Hard question, for sure. With a n x m grid, we're asked to start at location (0, 0) and make our way
to (n - 1, m - 1). We can move up, down, left, and right. There are obstacles in the way, and we're
given k opportunities to destroy obstacles.

This is similar to a different problem where we need to travel from (0, 0) to (n - 1, m - 1). To
solve this, we can conduct a BFS and maintain the number of obstacles we can still destroy as part
of the state for each cell / node as we travese the graph. Like always, we maintain a set of seen
locations to avoid visiting the same cell twice. If we still have opportunities to destroy obstacles
remaining during our travels, we decrement the remain counter and pass this information to the next
step.

If we reach a cell and the neighbors are obstacles but we have no opportunities to destroy them, the
traversal for this path in the BFS ends. If we reach the destination, we return the number of steps,
otherwise we return -1.

The solution is as follows:


  class Solution:
      def shortestPath(self, grid: List[List[int]], k: int) -> int:
          n = len(grid)
          m = len(grid[0])

          def is_valid(row: int, col: int) -> bool:
              return -1 < row < n and -1 < col < m

          seen = {(0, 0, k)}
          queue = [(0, 0, k, 0)]
          directions = [(0, 1), (1, 0), (0, -1), (-1, 0)]

          while queue:
              curr_queue, queue = queue, []

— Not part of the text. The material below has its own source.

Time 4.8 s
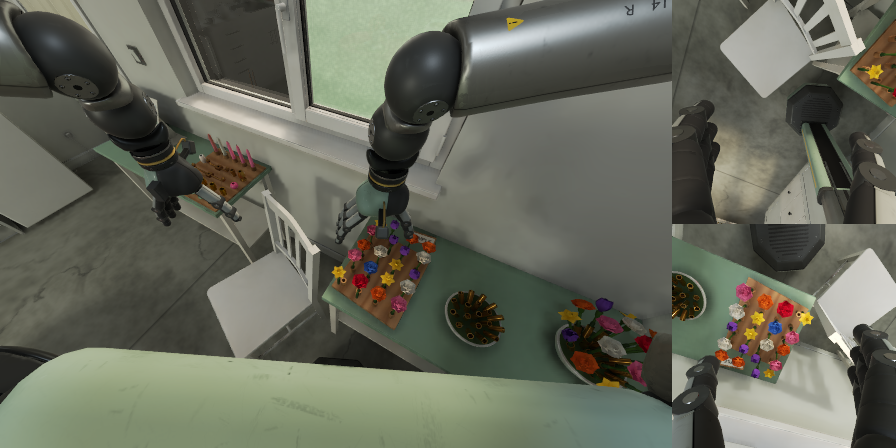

              for row, col, remain, steps in curr_queue:
                  if row == n - 1 and col == m - 1:
                      return steps

                  for dy, dx in directions:
                      nrow, ncol = row + dy, col + dx

                      if is_valid(nrow, ncol):
                          if grid[nrow][ncol] == 0:
                              if (nrow, ncol, remain) not in seen:
                                  seen.add((nrow, ncol, remain))
                                  queue.append((nrow, ncol, remain, steps + 1))
                          elif remain and (nrow, ncol, remain - 1) not in seen:
                              seen.add((nrow, ncol, remain - 1))
                              queue.append((nrow, ncol, remain - 1, steps + 1))

          return -1


_ Time Complexity:

  O(n * k) - BFS takes O(n) time. For each cell, at most, it will be visited k times.

_ Space Complexity:

  O(n * k) - We use a queue to implement BFS and can contain states with k.